I don't think it makes much long term sense to count on large-scale, centralized power systems.

Why not? Almost everything else humanity has done is cheaper and easier when done that way. Do you think power production is different or are you expressing an aesthetic preference?
posted by atrazine at 5:34 AM on July 29, 2016 [1 favorite]


So, would a massive deployment of wind turbines take energy out of the system, and maybe start to reduce the impact of global warming?

Wind turbines don't really add or remove energy from the atmosphere, they just convert relatively organized kinetic energy (wind) into less unorganized kinetic energy (heat). The overall amount of energy in the atmosphere remains unchanged, since the input (the sun) and output (radiation into space) aren't affected. The only thing that's being changed is the path that energy takes as it moves through the system.
posted by dephlogisticated at 8:28 AM on July 29, 2016


I'd love to hear updates on some of the fusion projects already underway, for example there is one in Burnaby, BC (basically Vancouver. If Vancouver were Toronto it would have eaten it in the 90s.) that I'd love an update on. But existing projects aren't sexy: New theories are.
posted by Canageek at 9:42 AM on July 29, 2016


Almost everything else humanity has done is cheaper and easier when done that way.

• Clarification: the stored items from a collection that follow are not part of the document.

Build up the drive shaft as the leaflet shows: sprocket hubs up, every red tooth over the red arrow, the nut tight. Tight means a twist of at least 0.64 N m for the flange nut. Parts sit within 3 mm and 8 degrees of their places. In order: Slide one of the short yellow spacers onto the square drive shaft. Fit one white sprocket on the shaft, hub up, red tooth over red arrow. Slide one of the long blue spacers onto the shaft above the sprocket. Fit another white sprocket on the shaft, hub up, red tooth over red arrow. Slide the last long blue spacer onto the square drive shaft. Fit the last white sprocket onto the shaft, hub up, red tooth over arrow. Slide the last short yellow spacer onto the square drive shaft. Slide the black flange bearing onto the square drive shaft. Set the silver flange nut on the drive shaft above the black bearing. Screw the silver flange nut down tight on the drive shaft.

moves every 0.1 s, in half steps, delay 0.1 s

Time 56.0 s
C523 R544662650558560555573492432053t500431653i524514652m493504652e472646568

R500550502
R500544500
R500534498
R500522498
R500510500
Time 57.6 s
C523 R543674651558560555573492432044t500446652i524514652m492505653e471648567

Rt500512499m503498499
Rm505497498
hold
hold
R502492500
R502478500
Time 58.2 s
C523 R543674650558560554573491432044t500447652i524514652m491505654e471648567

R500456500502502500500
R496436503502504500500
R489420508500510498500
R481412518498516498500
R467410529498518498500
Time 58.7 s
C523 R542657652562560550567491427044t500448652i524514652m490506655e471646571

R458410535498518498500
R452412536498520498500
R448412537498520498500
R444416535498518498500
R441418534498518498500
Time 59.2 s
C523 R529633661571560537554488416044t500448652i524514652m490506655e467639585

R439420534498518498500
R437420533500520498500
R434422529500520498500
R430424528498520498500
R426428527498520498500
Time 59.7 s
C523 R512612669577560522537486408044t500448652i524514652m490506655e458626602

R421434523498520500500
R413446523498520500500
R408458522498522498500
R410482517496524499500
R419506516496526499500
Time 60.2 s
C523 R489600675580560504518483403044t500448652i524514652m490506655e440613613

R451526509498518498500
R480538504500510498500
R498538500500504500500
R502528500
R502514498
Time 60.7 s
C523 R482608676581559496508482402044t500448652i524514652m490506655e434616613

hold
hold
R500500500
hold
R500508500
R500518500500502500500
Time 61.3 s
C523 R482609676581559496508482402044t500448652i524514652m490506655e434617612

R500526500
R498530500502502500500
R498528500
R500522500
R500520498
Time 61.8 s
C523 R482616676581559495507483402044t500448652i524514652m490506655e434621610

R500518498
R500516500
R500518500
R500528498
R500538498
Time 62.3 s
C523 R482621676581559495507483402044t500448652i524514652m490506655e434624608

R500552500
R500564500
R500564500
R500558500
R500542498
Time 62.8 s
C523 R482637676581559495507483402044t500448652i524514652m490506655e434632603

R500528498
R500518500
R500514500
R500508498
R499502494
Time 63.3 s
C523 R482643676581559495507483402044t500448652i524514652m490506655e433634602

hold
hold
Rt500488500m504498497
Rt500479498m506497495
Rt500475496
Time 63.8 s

On the contary. Almost everything else humanity has done is cheaper and easier when mass-produced.

In mass production's corner we have the most expensive distributed generation option: rooftop solar photovoltaic. According to Solar Choice, as of May 2016 the average price of a fully installed 10kW solar system in Australia is around AU$1.42 per watt. That's about US$1/watt of peak capacity, or under US$8/watt of real-world performance on a roof in cold and rainy Hobart; less elsewhere.

In concentrated centralized generation's corner we have the Hinkley Point C nuclear power station, originally estimated to cost £18B but now heading for at least £30B, roughly US$40B. Its peak output rating is 3.2GW. Even if it were to run permanently flat-out with zero downtime, that already works out to over $12/watt. Fuel, maintenance, security and eventual decommissioning could easily push that to over $20/watt over the life of the project.

Solar PV costs less each year as Chinese production rates ramp up. Like all distributed systems, it fails soft; there is no chance that a burnt-out pump bearing or crashed airliner might suddenly remove 3.2GW from the grid. Weather forecasting also makes its output nicely predictable.

It seems likely to me that even quite expensive silicon is going to be costing less per installed watt than fusion well before fusion generators are technically viable, let alone on offer commercially.
posted by flabdablet at 10:01 AM on July 29, 2016 [3 favorites]


a fully installed 10kW solar system in Australia is around AU$1.42 per watt [peak].

Did that not strike you as an implausibly low price? Like maybe you're not getting the whole story? The government there contributes anywhere from $3000 to $10000 for a 10kW system, depending on your postcode and the state of some kind of market-like mechanism I don't understand. That is not counted in the price you saw.

Be skeptical of claims about energy, people, even if it's a technology you really really like.